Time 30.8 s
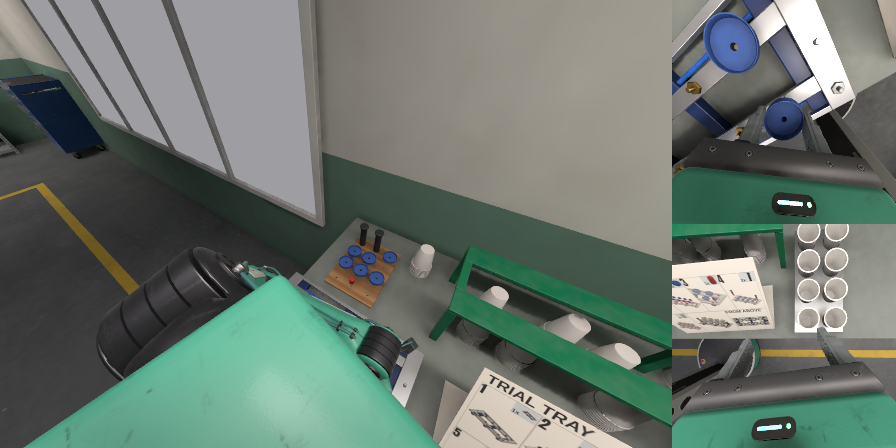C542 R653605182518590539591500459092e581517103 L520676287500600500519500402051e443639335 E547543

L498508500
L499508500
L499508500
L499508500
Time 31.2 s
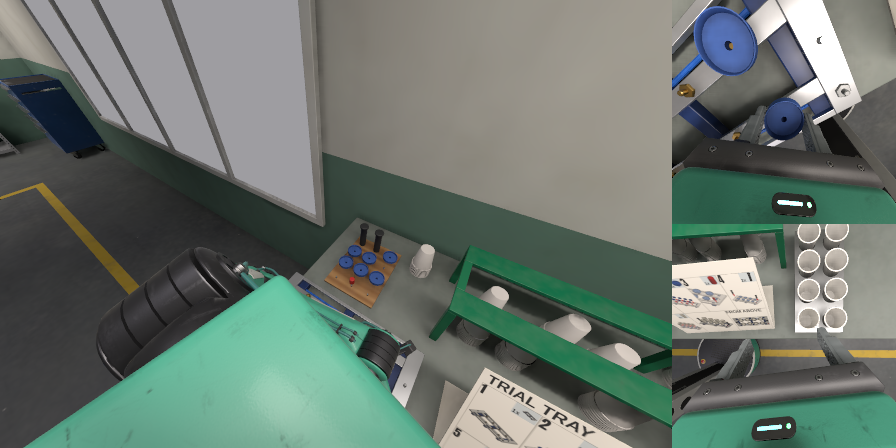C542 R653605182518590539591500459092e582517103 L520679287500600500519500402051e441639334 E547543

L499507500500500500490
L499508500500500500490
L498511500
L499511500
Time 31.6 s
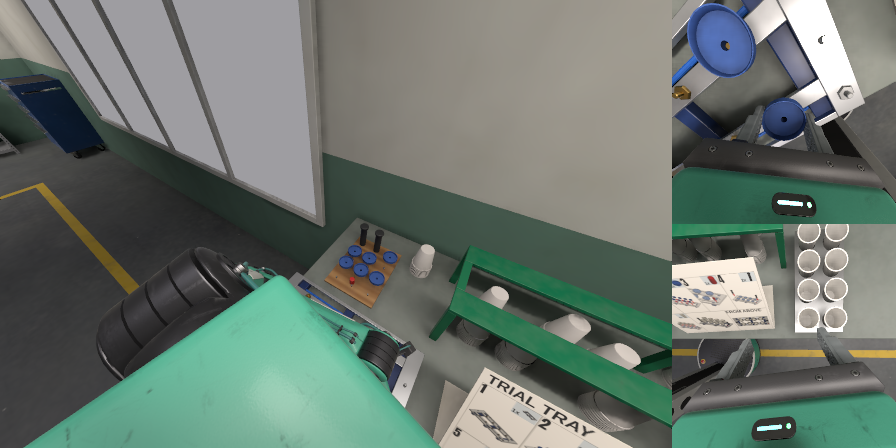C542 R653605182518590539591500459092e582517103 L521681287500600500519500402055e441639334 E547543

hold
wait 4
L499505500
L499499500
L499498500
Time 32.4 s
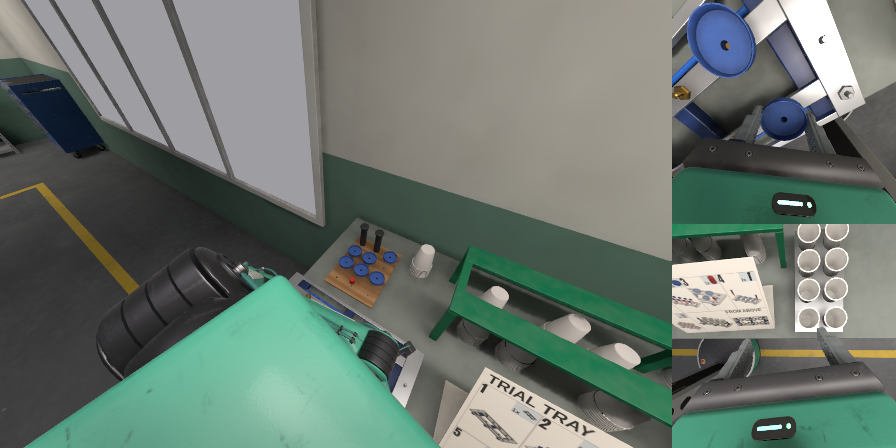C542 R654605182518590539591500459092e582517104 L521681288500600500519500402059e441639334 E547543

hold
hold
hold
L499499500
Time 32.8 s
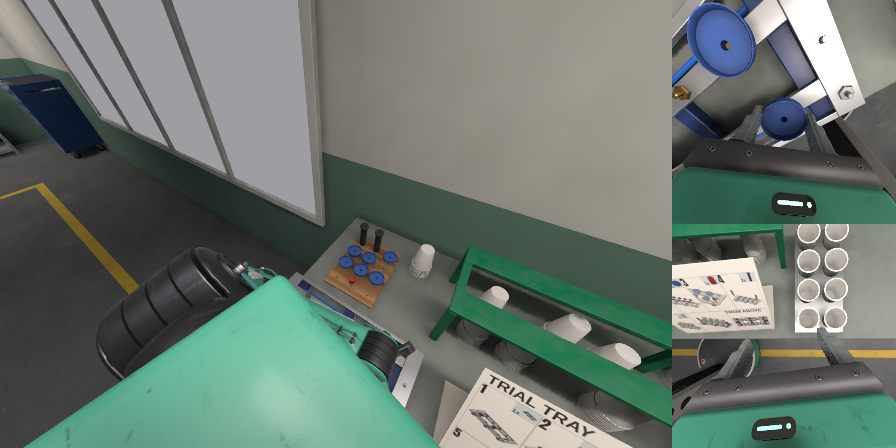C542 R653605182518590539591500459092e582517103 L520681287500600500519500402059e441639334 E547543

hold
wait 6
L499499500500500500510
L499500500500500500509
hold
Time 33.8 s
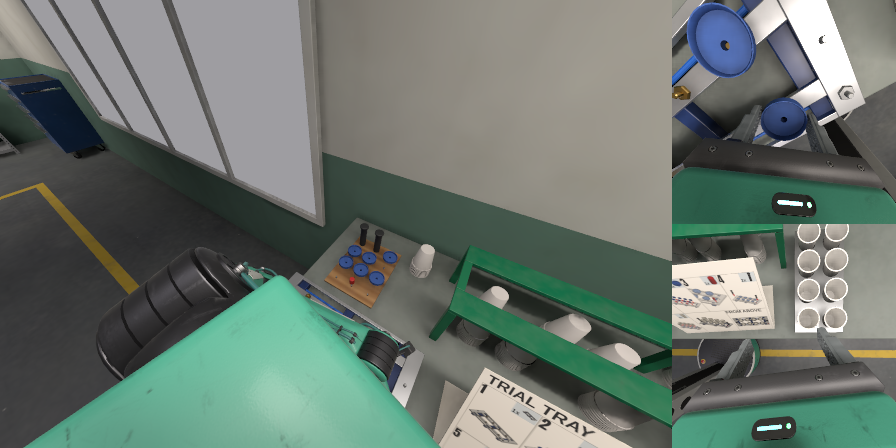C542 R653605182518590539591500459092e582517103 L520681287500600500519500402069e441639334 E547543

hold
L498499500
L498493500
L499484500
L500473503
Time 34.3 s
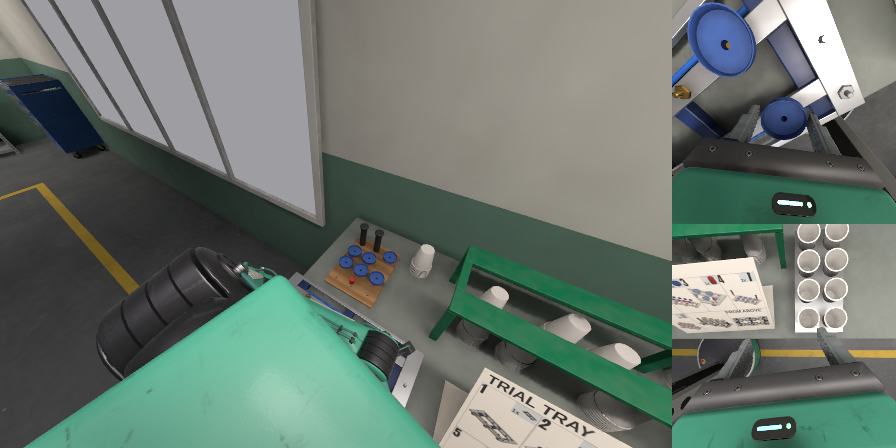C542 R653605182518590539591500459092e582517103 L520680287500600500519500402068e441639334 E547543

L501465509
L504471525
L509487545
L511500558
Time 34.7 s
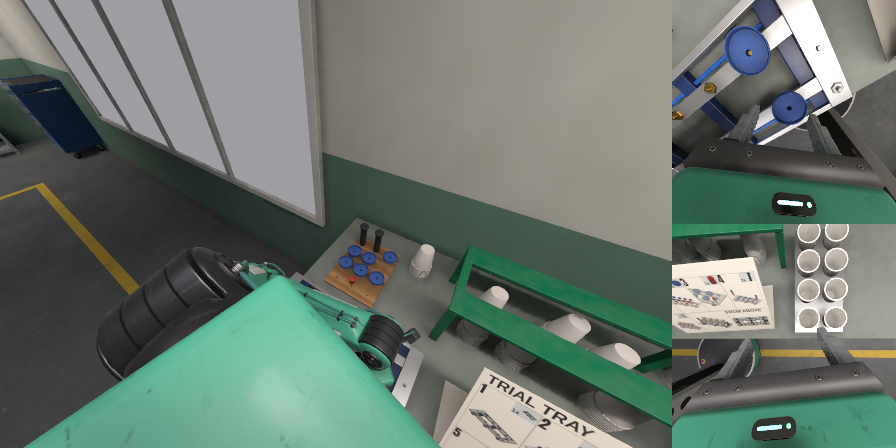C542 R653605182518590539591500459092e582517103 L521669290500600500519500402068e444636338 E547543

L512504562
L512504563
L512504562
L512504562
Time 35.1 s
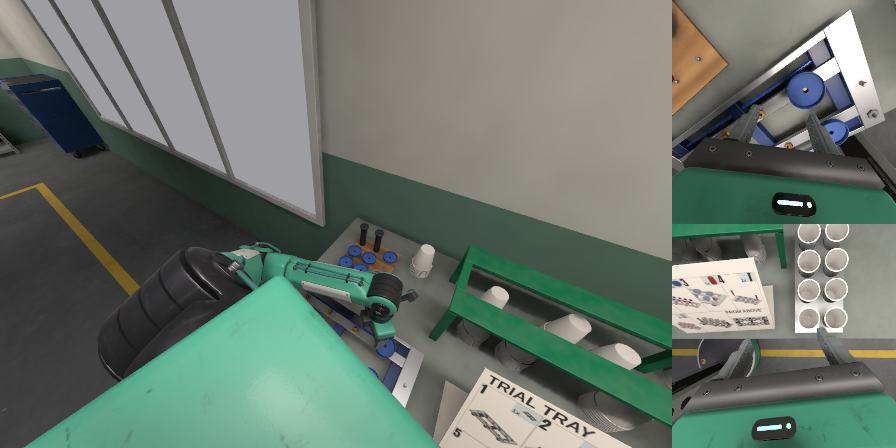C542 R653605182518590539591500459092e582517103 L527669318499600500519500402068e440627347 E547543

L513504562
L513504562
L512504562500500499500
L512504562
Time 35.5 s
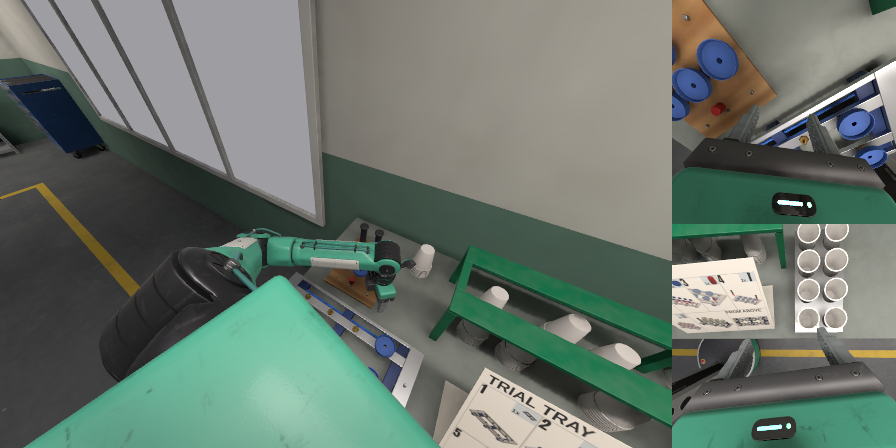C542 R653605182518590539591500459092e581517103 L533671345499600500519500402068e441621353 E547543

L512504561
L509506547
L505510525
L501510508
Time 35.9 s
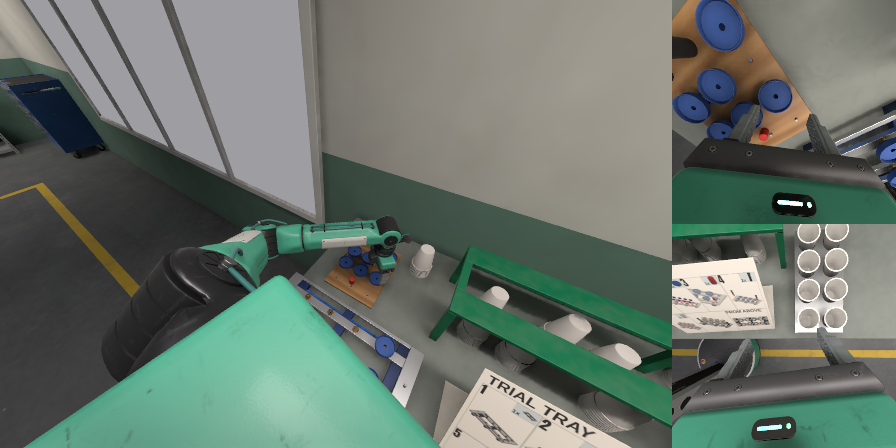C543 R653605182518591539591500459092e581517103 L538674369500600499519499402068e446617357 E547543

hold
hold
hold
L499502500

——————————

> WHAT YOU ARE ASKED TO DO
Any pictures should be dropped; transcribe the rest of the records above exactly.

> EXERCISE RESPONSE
Time 30.8 s
C542 R653605182518590539591500459092e581517103 L520676287500600500519500402051e443639335 E547543

L498508500
L499508500
L499508500
L499508500
Time 31.2 s
C542 R653605182518590539591500459092e582517103 L520679287500600500519500402051e441639334 E547543

L499507500500500500490
L499508500500500500490
L498511500
L499511500
Time 31.6 s
C542 R653605182518590539591500459092e582517103 L521681287500600500519500402055e441639334 E547543

hold
wait 4
L499505500
L499499500
L499498500
Time 32.4 s
C542 R654605182518590539591500459092e582517104 L521681288500600500519500402059e441639334 E547543

hold
hold
hold
L499499500
Time 32.8 s
C542 R653605182518590539591500459092e582517103 L520681287500600500519500402059e441639334 E547543

hold
wait 6
L499499500500500500510
L499500500500500500509
hold
Time 33.8 s
C542 R653605182518590539591500459092e582517103 L520681287500600500519500402069e441639334 E547543

hold
L498499500
L498493500
L499484500
L500473503
Time 34.3 s
C542 R653605182518590539591500459092e582517103 L520680287500600500519500402068e441639334 E547543

L501465509
L504471525
L509487545
L511500558
Time 34.7 s
C542 R653605182518590539591500459092e582517103 L521669290500600500519500402068e444636338 E547543

L512504562
L512504563
L512504562
L512504562
Time 35.1 s
C542 R653605182518590539591500459092e582517103 L527669318499600500519500402068e440627347 E547543

L513504562
L513504562
L512504562500500499500
L512504562
Time 35.5 s
C542 R653605182518590539591500459092e581517103 L533671345499600500519500402068e441621353 E547543

L512504561
L509506547
L505510525
L501510508
Time 35.9 s
C543 R653605182518591539591500459092e581517103 L538674369500600499519499402068e446617357 E547543

hold
hold
hold
L499502500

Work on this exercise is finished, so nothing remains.